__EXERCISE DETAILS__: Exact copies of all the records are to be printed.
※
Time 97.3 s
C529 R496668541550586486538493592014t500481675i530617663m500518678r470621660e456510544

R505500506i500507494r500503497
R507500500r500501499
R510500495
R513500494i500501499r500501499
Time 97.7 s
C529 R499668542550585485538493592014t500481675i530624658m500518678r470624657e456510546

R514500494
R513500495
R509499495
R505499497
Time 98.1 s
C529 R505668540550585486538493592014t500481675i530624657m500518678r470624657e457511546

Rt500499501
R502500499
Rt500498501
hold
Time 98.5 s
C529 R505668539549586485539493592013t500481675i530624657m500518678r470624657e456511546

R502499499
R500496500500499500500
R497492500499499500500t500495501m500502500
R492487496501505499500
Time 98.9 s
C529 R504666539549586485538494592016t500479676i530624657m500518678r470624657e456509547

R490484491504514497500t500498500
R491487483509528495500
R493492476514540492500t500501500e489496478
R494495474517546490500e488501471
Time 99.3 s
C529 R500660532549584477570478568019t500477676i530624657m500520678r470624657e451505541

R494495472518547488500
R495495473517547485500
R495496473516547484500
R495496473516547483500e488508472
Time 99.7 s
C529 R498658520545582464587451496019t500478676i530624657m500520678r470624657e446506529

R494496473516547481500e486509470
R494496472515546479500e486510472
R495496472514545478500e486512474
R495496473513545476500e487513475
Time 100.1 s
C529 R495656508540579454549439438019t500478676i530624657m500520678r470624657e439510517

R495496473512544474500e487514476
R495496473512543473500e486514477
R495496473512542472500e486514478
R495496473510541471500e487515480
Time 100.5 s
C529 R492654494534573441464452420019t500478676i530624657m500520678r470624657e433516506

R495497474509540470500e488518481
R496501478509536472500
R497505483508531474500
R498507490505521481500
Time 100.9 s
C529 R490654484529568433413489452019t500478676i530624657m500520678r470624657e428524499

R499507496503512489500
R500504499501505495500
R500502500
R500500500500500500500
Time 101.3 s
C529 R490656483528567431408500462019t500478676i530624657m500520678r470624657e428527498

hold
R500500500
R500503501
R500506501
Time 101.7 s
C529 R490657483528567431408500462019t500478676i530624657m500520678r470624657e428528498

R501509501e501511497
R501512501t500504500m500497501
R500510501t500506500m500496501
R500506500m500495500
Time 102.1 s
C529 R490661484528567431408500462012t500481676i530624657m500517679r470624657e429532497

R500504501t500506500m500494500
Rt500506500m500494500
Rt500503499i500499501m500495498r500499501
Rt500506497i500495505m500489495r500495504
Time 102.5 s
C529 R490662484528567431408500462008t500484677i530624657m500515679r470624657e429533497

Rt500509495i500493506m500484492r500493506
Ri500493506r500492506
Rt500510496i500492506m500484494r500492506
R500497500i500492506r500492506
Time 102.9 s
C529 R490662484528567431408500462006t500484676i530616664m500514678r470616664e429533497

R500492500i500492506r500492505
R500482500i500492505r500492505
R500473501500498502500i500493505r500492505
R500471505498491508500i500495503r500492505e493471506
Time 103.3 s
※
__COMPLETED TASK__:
Time 97.3 s
C529 R496668541550586486538493592014t500481675i530617663m500518678r470621660e456510544

R505500506i500507494r500503497
R507500500r500501499
R510500495
R513500494i500501499r500501499
Time 97.7 s
C529 R499668542550585485538493592014t500481675i530624658m500518678r470624657e456510546

R514500494
R513500495
R509499495
R505499497
Time 98.1 s
C529 R505668540550585486538493592014t500481675i530624657m500518678r470624657e457511546

Rt500499501
R502500499
Rt500498501
hold
Time 98.5 s
C529 R505668539549586485539493592013t500481675i530624657m500518678r470624657e456511546

R502499499
R500496500500499500500
R497492500499499500500t500495501m500502500
R492487496501505499500
Time 98.9 s
C529 R504666539549586485538494592016t500479676i530624657m500518678r470624657e456509547

R490484491504514497500t500498500
R491487483509528495500
R493492476514540492500t500501500e489496478
R494495474517546490500e488501471
Time 99.3 s
C529 R500660532549584477570478568019t500477676i530624657m500520678r470624657e451505541

R494495472518547488500
R495495473517547485500
R495496473516547484500
R495496473516547483500e488508472
Time 99.7 s
C529 R498658520545582464587451496019t500478676i530624657m500520678r470624657e446506529

R494496473516547481500e486509470
R494496472515546479500e486510472
R495496472514545478500e486512474
R495496473513545476500e487513475
Time 100.1 s
C529 R495656508540579454549439438019t500478676i530624657m500520678r470624657e439510517

R495496473512544474500e487514476
R495496473512543473500e486514477
R495496473512542472500e486514478
R495496473510541471500e487515480
Time 100.5 s
C529 R492654494534573441464452420019t500478676i530624657m500520678r470624657e433516506

R495497474509540470500e488518481
R496501478509536472500
R497505483508531474500
R498507490505521481500
Time 100.9 s
C529 R490654484529568433413489452019t500478676i530624657m500520678r470624657e428524499

R499507496503512489500
R500504499501505495500
R500502500
R500500500500500500500
Time 101.3 s
C529 R490656483528567431408500462019t500478676i530624657m500520678r470624657e428527498

hold
R500500500
R500503501
R500506501
Time 101.7 s
C529 R490657483528567431408500462019t500478676i530624657m500520678r470624657e428528498

R501509501e501511497
R501512501t500504500m500497501
R500510501t500506500m500496501
R500506500m500495500
Time 102.1 s
C529 R490661484528567431408500462012t500481676i530624657m500517679r470624657e429532497

R500504501t500506500m500494500
Rt500506500m500494500
Rt500503499i500499501m500495498r500499501
Rt500506497i500495505m500489495r500495504
Time 102.5 s
C529 R490662484528567431408500462008t500484677i530624657m500515679r470624657e429533497

Rt500509495i500493506m500484492r500493506
Ri500493506r500492506
Rt500510496i500492506m500484494r500492506
R500497500i500492506r500492506
Time 102.9 s
C529 R490662484528567431408500462006t500484676i530616664m500514678r470616664e429533497

R500492500i500492506r500492505
R500482500i500492505r500492505
R500473501500498502500i500493505r500492505
R500471505498491508500i500495503r500492505e493471506
Time 103.3 s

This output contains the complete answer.